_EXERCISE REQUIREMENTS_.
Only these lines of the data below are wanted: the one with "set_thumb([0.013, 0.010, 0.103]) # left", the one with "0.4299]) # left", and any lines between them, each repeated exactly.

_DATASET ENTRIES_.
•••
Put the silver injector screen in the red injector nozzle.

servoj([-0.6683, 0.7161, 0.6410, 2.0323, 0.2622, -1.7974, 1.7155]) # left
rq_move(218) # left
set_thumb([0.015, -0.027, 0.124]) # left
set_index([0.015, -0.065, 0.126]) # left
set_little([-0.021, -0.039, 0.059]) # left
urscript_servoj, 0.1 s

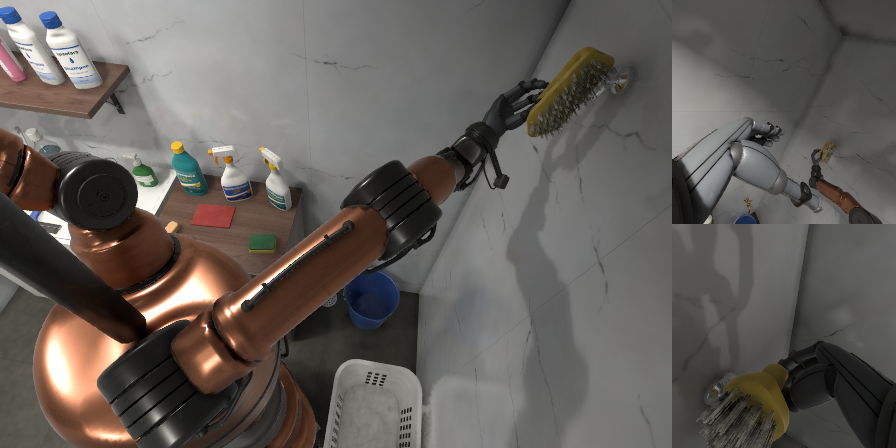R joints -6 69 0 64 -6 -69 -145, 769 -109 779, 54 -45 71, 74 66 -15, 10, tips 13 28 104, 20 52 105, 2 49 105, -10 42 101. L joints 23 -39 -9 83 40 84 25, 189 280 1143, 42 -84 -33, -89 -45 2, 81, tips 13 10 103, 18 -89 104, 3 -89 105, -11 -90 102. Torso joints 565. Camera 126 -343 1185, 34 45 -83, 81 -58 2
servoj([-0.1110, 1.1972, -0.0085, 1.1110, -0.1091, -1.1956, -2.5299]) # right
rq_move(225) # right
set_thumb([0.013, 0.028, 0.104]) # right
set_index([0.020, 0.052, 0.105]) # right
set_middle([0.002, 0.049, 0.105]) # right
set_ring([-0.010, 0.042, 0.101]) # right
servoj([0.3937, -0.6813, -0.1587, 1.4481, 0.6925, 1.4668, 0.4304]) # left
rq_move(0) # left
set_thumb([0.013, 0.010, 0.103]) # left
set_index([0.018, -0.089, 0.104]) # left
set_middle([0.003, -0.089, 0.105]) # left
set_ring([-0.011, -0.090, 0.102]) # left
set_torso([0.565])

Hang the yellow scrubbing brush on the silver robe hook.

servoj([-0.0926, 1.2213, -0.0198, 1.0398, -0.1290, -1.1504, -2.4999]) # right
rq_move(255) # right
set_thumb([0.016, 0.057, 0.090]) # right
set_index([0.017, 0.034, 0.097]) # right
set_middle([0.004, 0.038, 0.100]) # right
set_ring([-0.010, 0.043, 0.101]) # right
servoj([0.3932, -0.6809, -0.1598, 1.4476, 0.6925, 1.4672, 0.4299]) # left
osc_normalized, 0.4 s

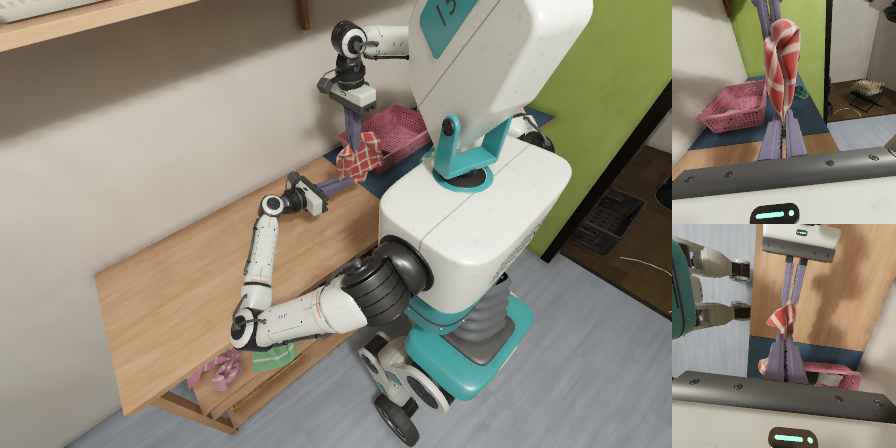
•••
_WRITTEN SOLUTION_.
set_thumb([0.013, 0.010, 0.103]) # left
set_index([0.018, -0.089, 0.104]) # left
set_middle([0.003, -0.089, 0.105]) # left
set_ring([-0.011, -0.090, 0.102]) # left
set_torso([0.565])

Hang the yellow scrubbing brush on the silver robe hook.

servoj([-0.0926, 1.2213, -0.0198, 1.0398, -0.1290, -1.1504, -2.4999]) # right
rq_move(255) # right
set_thumb([0.016, 0.057, 0.090]) # right
set_index([0.017, 0.034, 0.097]) # right
set_middle([0.004, 0.038, 0.100]) # right
set_ring([-0.010, 0.043, 0.101]) # right
servoj([0.3932, -0.6809, -0.1598, 1.4476, 0.6925, 1.4672, 0.4299]) # left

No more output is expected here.